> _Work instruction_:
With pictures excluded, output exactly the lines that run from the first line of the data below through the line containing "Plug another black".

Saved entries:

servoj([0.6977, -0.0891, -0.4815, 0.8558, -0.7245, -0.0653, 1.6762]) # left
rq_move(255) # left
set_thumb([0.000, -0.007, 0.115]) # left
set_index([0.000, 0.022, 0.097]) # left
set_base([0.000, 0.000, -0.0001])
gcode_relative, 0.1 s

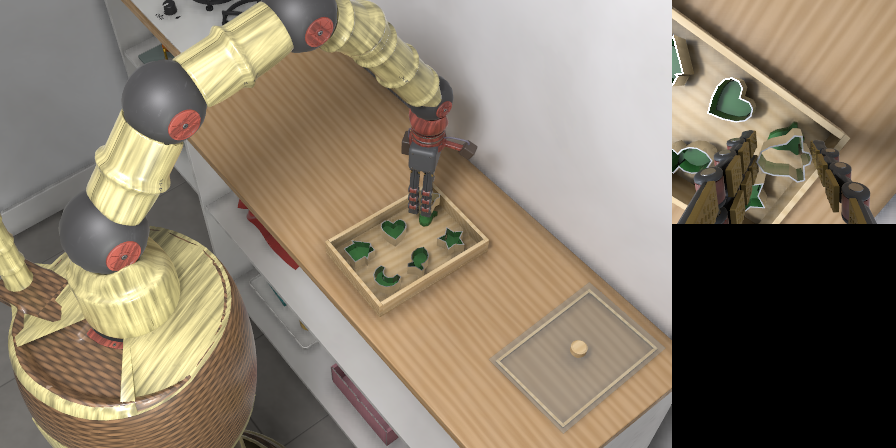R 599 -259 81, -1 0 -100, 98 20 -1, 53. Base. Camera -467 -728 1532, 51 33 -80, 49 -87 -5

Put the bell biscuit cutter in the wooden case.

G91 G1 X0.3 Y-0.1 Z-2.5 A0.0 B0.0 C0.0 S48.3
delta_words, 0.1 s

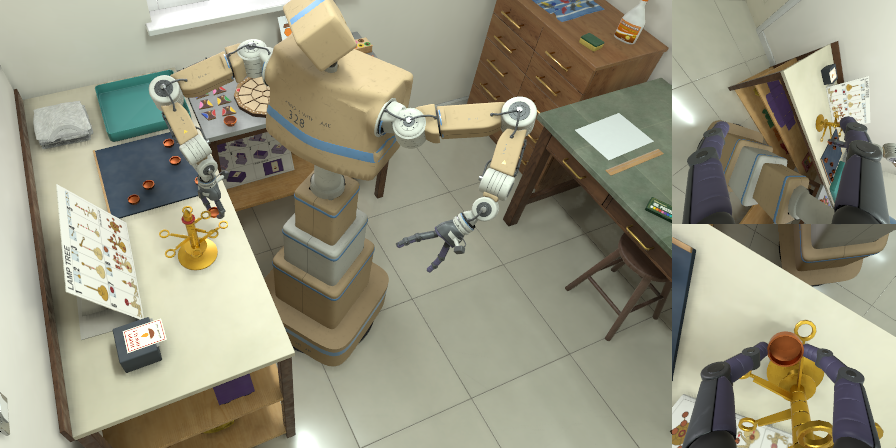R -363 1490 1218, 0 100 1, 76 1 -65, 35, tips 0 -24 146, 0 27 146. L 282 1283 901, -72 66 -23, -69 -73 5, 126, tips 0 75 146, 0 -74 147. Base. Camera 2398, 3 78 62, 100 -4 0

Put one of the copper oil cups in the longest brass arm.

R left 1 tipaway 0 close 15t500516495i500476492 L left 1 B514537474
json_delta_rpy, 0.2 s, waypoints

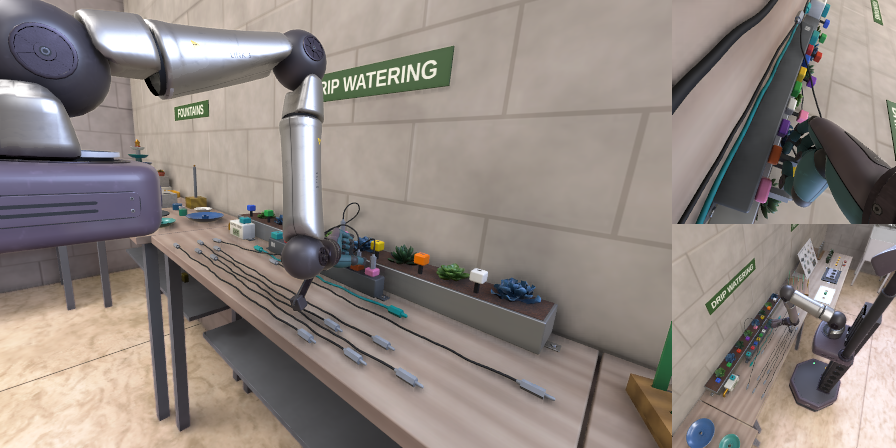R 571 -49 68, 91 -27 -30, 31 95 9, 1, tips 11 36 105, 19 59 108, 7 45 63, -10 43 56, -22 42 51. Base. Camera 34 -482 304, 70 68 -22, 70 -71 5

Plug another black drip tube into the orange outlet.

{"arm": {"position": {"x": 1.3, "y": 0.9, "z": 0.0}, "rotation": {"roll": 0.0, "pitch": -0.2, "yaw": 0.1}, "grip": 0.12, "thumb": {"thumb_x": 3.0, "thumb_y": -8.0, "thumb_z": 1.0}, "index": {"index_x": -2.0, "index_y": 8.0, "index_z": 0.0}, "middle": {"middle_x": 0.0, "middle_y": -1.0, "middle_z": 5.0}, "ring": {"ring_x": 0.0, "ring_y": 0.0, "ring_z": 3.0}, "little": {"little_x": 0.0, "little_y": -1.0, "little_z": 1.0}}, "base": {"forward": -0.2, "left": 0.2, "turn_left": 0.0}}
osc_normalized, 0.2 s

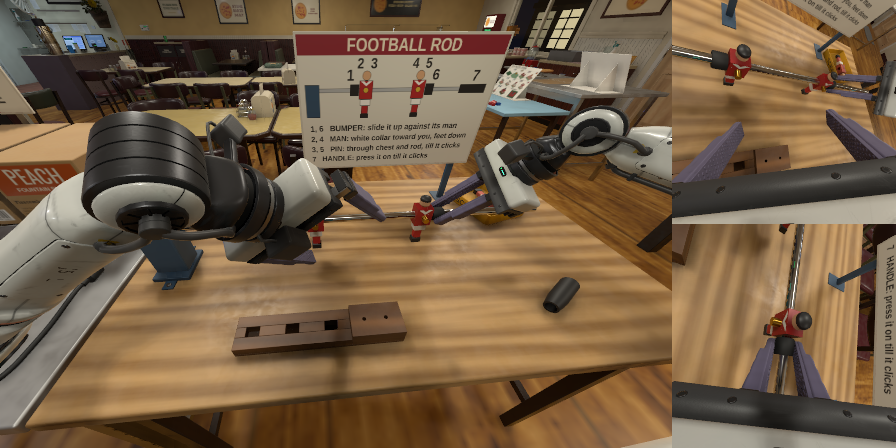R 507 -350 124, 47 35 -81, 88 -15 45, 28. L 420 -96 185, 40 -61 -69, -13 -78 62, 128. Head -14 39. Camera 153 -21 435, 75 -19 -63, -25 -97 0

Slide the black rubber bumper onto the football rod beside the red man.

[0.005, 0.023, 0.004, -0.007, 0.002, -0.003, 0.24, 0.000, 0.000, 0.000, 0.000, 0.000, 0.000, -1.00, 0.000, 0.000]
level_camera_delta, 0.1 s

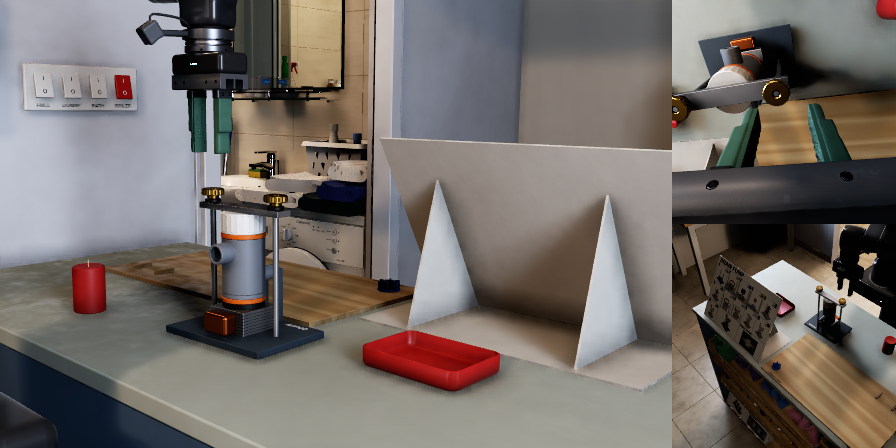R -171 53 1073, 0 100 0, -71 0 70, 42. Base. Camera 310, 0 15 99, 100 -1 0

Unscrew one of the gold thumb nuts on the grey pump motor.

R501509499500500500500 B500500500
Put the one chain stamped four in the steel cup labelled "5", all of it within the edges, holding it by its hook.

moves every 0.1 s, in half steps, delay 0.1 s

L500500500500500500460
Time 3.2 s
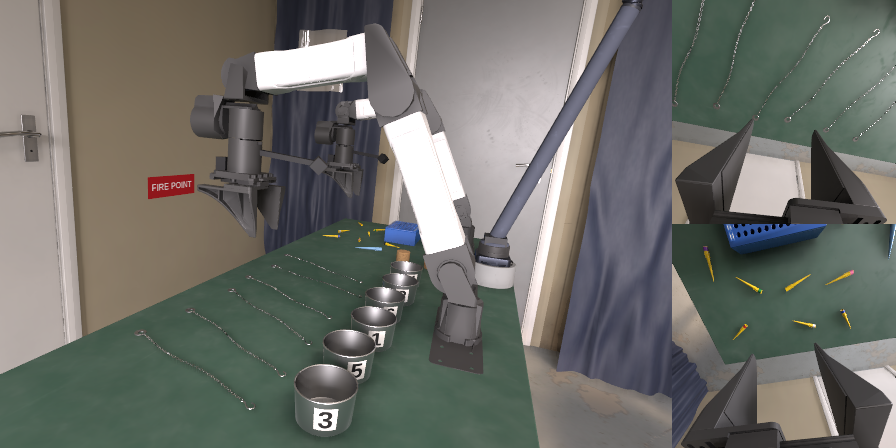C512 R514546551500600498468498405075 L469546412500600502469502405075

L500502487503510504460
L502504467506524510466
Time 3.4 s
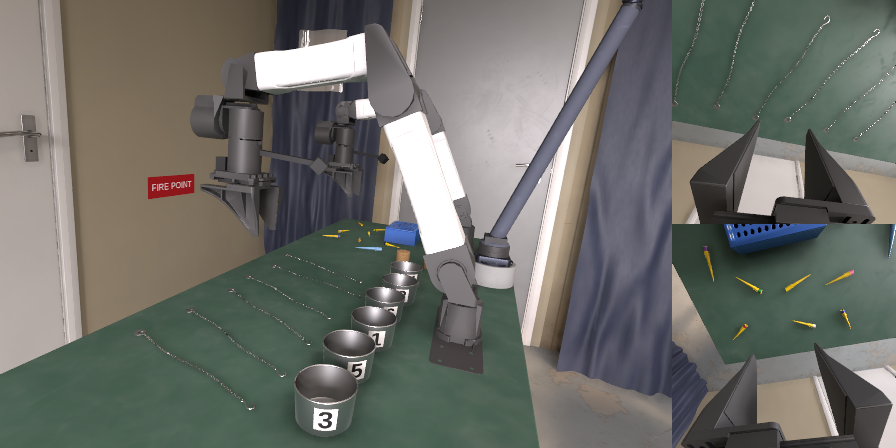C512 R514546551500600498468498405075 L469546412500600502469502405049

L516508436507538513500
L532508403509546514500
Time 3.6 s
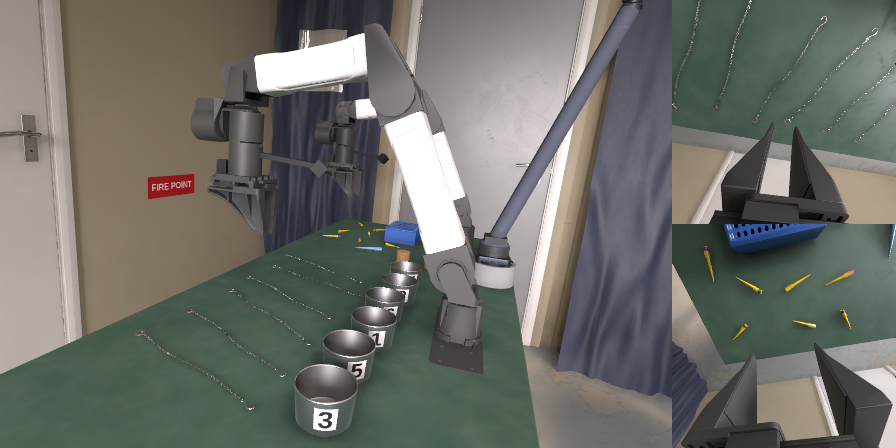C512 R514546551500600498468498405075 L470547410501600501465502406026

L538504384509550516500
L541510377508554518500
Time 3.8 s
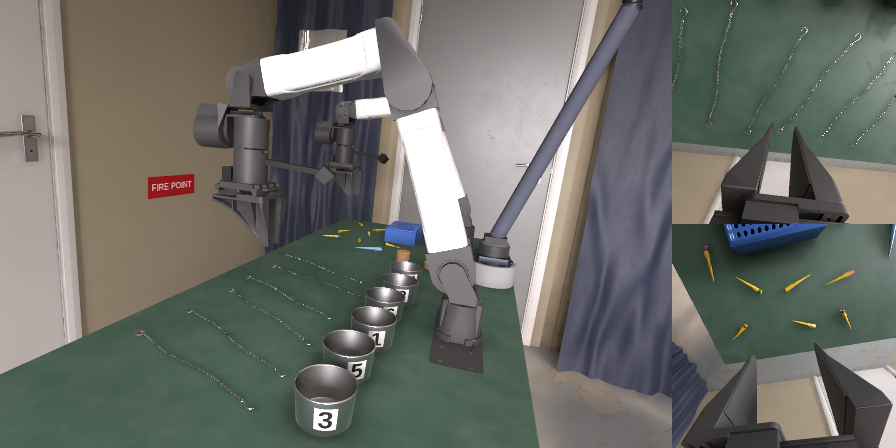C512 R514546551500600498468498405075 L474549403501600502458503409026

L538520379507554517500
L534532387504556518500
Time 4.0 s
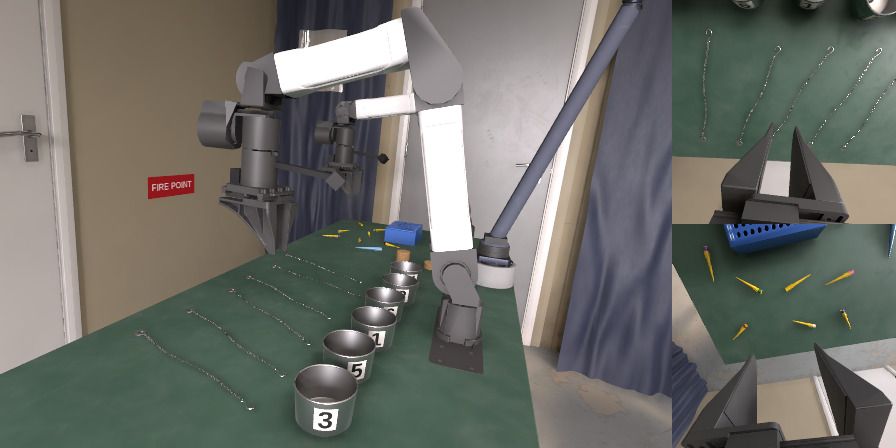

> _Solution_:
servoj([0.6977, -0.0891, -0.4815, 0.8558, -0.7245, -0.0653, 1.6762]) # left
rq_move(255) # left
set_thumb([0.000, -0.007, 0.115]) # left
set_index([0.000, 0.022, 0.097]) # left
set_base([0.000, 0.000, -0.0001])
gcode_relative, 0.1 s

R 599 -259 81, -1 0 -100, 98 20 -1, 53. Base. Camera -467 -728 1532, 51 33 -80, 49 -87 -5

Put the bell biscuit cutter in the wooden case.

G91 G1 X0.3 Y-0.1 Z-2.5 A0.0 B0.0 C0.0 S48.3
delta_words, 0.1 s

R -363 1490 1218, 0 100 1, 76 1 -65, 35, tips 0 -24 146, 0 27 146. L 282 1283 901, -72 66 -23, -69 -73 5, 126, tips 0 75 146, 0 -74 147. Base. Camera 2398, 3 78 62, 100 -4 0

Put one of the copper oil cups in the longest brass arm.

R left 1 tipaway 0 close 15t500516495i500476492 L left 1 B514537474
json_delta_rpy, 0.2 s, waypoints

R 571 -49 68, 91 -27 -30, 31 95 9, 1, tips 11 36 105, 19 59 108, 7 45 63, -10 43 56, -22 42 51. Base. Camera 34 -482 304, 70 68 -22, 70 -71 5

Plug another black drip tube into the orange outlet.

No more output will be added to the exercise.